The gamble to carry out the operation in daylight proved successful. Daylight not only helped the aircraft to navigate better, but also greatly reduced the time required for units to assemble on the drop zones. This was achieved with over 5,200 sorties by fighters and bombers devoted to warding off the Luftwaffe and suppressing German flak batteries. However, it did not eliminate the need for pathfinders. The recovery rate for airdropped supplies also improved but was still poor. The 101st Airborne Division retrieved less than 50% of its supplies, while the 82nd Airborne Division, greatly aided by Dutch civilians, still managed less than 70%. The beleaguered British 1st Airborne Division retrieved less than 15% of its supplies. Major General James M. Gavin of the 82nd Airborne Division estimated that collecting all of the airdropped supplies would have required a third of men. Nothing like that was available in battle. In all, IX Tactical Air Command flew 4,242 aircraft and 1,899 glider sorties, losing 98 aircraft and 137 gliders. Nos 38 and 46 Groups RAF flew 1,340 aircraft and 627 glider sorties, losing 55 aircraft and two gliders.

===Germany===
Operation VARSITY was another airborne operation to assist the crossing of the Rhine by the British 21st Army Group. Starting at 0709 on 24 March 1945, transport aircraft carrying the 14,365 troops of the British 6th Airborne Division and the US 17th Airborne Division Varsity took off from airbases in England and France and rendezvoused over Brussels, before turning northeast for the Rhineland dropping zones. The airlift consisted of 540 transport aircraft containing paratroops, and a further 1,050 troop-carriers towing 1,350 gliders. The 17th Airborne Division consisted of 9,387 personnel, who were transported in 836 C-47 transports, 72 C-46 Commando transports, and more than 900 Waco gliders. The 6th Airborne Division consisted of 7,220 personnel transported by 42 Douglas C-54 and 752 C-47 Dakota transport aircraft, as well as 420 Horsa and Hamilcar gliders. This immense armada, which stretched for more than 200 mi across the sky and took over two and a half hours to pass any given point, was protected by 1,253 Ninth Air Force and 900 RAF Second Tactical Air Force fighters.
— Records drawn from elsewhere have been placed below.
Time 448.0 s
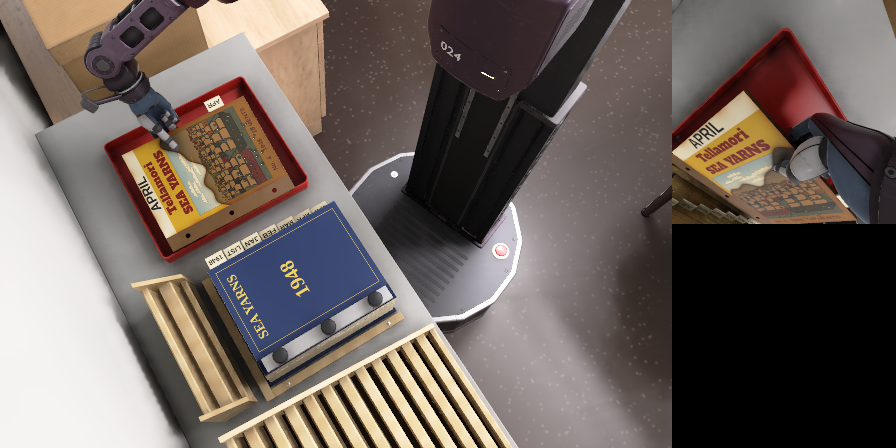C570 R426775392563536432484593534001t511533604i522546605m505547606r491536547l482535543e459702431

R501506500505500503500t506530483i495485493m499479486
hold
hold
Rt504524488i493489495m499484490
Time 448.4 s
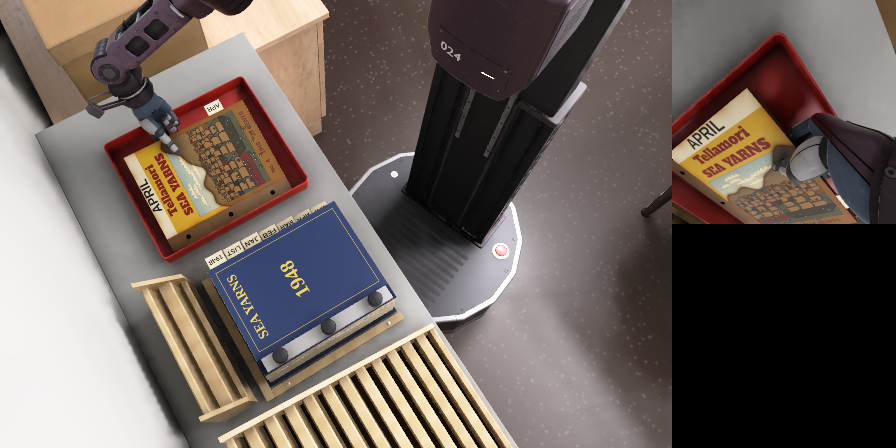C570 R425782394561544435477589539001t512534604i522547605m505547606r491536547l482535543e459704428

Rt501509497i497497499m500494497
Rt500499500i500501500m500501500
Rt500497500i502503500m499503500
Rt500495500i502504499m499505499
Williams now had routeing, scheduling and tactics down to a fine art. Not one pilot failed to follow the simple, well marked course correctly. In some areas smoke obscured the visual aids but the Eureka beacons worked faultlessly. The major innovation was the use of double-tow, whereby a C-47 towed two gliders instead of one, thereby increasing the glider lift by 50%. The IX Troop Carrier Command had practiced the technique over the previous months and found it not a difficult as had been feared. The problem of the reduced range of a C-47 towing two gliders was eliminated by using bases in the Paris area instead of in England. The combination of the two divisions in one lift made this the largest single day airborne drop in history. General Brereton rated Operation VARSITY a "tremendous success." But the cost was not light: seven British and 46 American aircraft were lost. The flammability of the C-46 caused an unacceptable loss rate of 28%. Williams returned to the United States in July 1945. He remained in command of the IX Troop Carrier Command, which moved to Stout Air Force Base, Indiana.

==Post-war==
Williams became commanding general of the Third Air Force, a troop carrier air force, based at Greenville, South Carolina in April 1946. The Third Air Force was inactivated in November 1946 and Williams then assumed of the Ninth Air Force at Greenville. In August 1947 he became commanding general of the Second Air Force, with its headquarters at Offutt Air Force Base, near Omaha, Nebraska. In July 1948, the Second Air Force was absorbed by the Tenth Air Force, and Williams became its commander. Based at Fort Benjamin Harrison near Indianapolis, Indiana, the Tenth Air Force was responsible for protection of the mid west against attacks from the north and west. In January 1950 its headquarters moved to Selfridge Air Force Base, Michigan. In April 1950 Williams was transferred to Air Force Headquarters, for temporary duty as a member of the Air Force Personnel Board. He retired on 30 April 1950 as a major general and died on 3 March 1968.